Еще за несколько недель до этих скандальных событий Соловьев был озадачен, если не сказать сильнее — ошеломлен и напуган, ночной встречей с некоей фигурой в белом, которая как своими очертаниями, так и драпировкой экзотического бурнуса весьма смахивала на Учителя Морию, по крайней мере, на Морию с картины Германа Шмихена, в то время модного среди лондонской знати художника, немца по происхождению. Незадолго до этой инфернальной встречи Соловьева с главным махатмой Блаватской немецкий художник написал и ее портрет. Под диктовку махатмы Мории, своеобразного ключника у врат эзотерической мудрости, было создано автоматическим письмом, как она уверяла, ее основное произведение «Тайная доктрина». Видение это отнюдь не было мимолетным, оно не растаяло тут же во тьме, а задержалось на минуту-другую, чтобы конфиденциально сообщить Соловьеву, что он якобы обладает скрытой оккультной силой, для практического применения которой необходимы постоянные ежедневные упражнения — психотренинг, как сказали бы сегодня.
Остается еще уточнить место этой неожиданной и в некотором роде инфернальной по задумке и воплощению встречи с махатмой Морией: спальня в доме Гебхардов в Эльберфельде, куда Соловьев и Глинка были неожиданно вызваны из Парижа Блаватской, дабы составить ей компанию. А также обозначить время: чуть-чуть за полночь, спустя пару часов после того, как он вернулся от Блаватской.
Заявление махатмы как будто не оставляло сомнения в том, что мадам определенно имела на Соловьева виды, — в оккультно-теософском смысле, конечно. Другими словами, она рассчитывала на него как на своего ближайшего соратника, поверенного в ее волшебно-мистических делах. Сам Соловьев тем не менее был склонен объяснять появление у себя в спальне Мории не чьим-то злым или добрым умыслом, а игрой собственного воображения или даже галлюцинацией — результат долгого лицезрения им в присутствии Блаватской двух портретов: Мории и другого махатмы — Кут Хуми. Понятно, думал, по-видимому, он, что недавнее благоговейное, почти молитвенное стояние перед картинами, занявшее к тому же более часа, способно было кого угодно вывести из равновесия. Недаром у Соловьева разболелась голова, а перед глазами поплыли красные круги. Неудивительно, что после такого безоглядного погружения в искусство может привидеться бог знает что!

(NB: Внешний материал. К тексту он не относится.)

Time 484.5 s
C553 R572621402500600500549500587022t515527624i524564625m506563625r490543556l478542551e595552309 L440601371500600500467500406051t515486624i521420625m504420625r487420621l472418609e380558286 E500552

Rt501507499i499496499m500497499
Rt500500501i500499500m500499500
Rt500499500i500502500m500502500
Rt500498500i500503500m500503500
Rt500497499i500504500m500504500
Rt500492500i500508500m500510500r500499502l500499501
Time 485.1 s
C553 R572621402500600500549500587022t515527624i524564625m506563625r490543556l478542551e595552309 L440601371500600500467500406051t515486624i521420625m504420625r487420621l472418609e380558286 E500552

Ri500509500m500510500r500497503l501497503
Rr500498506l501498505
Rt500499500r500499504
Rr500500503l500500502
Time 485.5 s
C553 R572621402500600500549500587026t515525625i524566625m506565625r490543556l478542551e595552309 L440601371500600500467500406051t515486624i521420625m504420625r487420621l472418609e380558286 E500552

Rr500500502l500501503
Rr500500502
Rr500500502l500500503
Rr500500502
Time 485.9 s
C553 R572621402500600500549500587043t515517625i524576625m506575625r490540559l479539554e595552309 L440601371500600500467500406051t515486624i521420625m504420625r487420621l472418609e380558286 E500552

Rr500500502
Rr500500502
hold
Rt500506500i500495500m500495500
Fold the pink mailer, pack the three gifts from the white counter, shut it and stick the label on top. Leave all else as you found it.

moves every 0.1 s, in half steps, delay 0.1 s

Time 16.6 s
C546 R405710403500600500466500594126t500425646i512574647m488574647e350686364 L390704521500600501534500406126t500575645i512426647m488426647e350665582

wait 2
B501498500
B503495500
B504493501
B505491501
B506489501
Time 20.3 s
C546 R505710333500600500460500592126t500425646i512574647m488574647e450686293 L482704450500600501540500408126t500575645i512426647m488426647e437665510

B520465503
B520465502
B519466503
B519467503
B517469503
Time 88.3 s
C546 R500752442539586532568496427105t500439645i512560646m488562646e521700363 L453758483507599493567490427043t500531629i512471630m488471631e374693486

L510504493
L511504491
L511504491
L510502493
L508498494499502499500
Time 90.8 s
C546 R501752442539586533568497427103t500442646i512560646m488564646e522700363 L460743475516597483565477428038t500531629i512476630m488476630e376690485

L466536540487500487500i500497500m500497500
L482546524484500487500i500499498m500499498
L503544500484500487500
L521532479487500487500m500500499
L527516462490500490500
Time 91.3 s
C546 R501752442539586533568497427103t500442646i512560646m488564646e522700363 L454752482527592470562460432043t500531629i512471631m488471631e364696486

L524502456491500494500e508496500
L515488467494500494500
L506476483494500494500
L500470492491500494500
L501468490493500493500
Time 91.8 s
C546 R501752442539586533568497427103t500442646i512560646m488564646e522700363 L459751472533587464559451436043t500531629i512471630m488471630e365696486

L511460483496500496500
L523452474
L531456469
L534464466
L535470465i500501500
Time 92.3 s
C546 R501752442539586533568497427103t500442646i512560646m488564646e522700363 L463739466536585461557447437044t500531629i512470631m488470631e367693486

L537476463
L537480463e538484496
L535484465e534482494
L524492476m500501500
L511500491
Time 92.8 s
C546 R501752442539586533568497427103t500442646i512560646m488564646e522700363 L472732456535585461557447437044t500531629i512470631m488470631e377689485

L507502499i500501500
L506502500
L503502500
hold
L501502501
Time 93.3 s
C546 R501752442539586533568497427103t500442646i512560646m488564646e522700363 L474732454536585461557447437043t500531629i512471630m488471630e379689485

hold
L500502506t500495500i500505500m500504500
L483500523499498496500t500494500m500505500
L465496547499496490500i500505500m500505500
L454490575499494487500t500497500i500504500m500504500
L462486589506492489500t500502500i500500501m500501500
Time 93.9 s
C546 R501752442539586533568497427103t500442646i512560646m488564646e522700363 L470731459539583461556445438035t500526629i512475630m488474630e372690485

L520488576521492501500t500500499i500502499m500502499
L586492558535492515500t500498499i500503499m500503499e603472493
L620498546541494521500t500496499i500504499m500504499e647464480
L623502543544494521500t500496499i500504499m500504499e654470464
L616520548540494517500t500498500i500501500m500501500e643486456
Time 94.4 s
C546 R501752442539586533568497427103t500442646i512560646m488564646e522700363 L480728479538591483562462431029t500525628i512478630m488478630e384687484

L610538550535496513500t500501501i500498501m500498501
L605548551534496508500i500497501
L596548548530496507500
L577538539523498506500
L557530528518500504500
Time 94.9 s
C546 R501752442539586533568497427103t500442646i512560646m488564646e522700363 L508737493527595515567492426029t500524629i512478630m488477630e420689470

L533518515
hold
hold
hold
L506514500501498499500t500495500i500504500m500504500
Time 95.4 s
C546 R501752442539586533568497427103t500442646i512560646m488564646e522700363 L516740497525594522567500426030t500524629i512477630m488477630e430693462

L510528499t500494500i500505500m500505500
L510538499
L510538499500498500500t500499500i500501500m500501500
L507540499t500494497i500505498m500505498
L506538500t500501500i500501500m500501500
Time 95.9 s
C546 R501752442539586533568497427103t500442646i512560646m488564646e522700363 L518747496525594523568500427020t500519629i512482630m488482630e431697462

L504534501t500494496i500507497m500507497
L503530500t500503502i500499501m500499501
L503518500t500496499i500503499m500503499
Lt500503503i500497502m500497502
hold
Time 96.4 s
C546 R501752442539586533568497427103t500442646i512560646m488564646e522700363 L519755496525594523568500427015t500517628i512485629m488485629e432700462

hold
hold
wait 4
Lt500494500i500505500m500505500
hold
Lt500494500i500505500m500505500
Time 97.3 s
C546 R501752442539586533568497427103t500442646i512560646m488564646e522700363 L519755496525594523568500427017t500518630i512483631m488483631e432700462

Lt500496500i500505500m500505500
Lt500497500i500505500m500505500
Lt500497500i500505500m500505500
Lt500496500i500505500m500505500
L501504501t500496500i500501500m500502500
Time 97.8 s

Между тем это полуночное событие в самом деле не было ординарным. Вследствие стечения многих случайностей оно стало для Соловьева не только знаменательным, но и роковым в его дальнейших взаимоотношениях с Блаватской — в гораздо большей степени, чем все то, что прежде существовало и вытекало из его недолгого знакомства и общения с ней. Разумеется, тогда еще Соловьев в полной мере не осмыслил ситуацию грубого розыгрыша или навязываемого ему чуда, не предвидел всех результатов своего скептицизма относительно махатмы Мории. К ужасу Глинки и Блаватской, вместо того чтобы осознать случившееся как событие чудесное и прекрасное, он ушел в себя и вскоре объявил о своем немедленном отъезде. Было отчего Блаватской испугаться. Ведь Соловьев не только скрашивал ее в общем-то однообразную жизнь, он стал для нее чуть ли не светом в окошке. Теплым светом в окошке дома на чужбине. Ее раздражали чужие люди, суетливые в постоянном ожидании чуда, отвратительные в ненасытной жажде припасть к ее источнику эзотерических знаний и выпить всё до дна. Неужели в ее смертный час не будет рядом ни одного русского, кто закрыл бы ей глаза?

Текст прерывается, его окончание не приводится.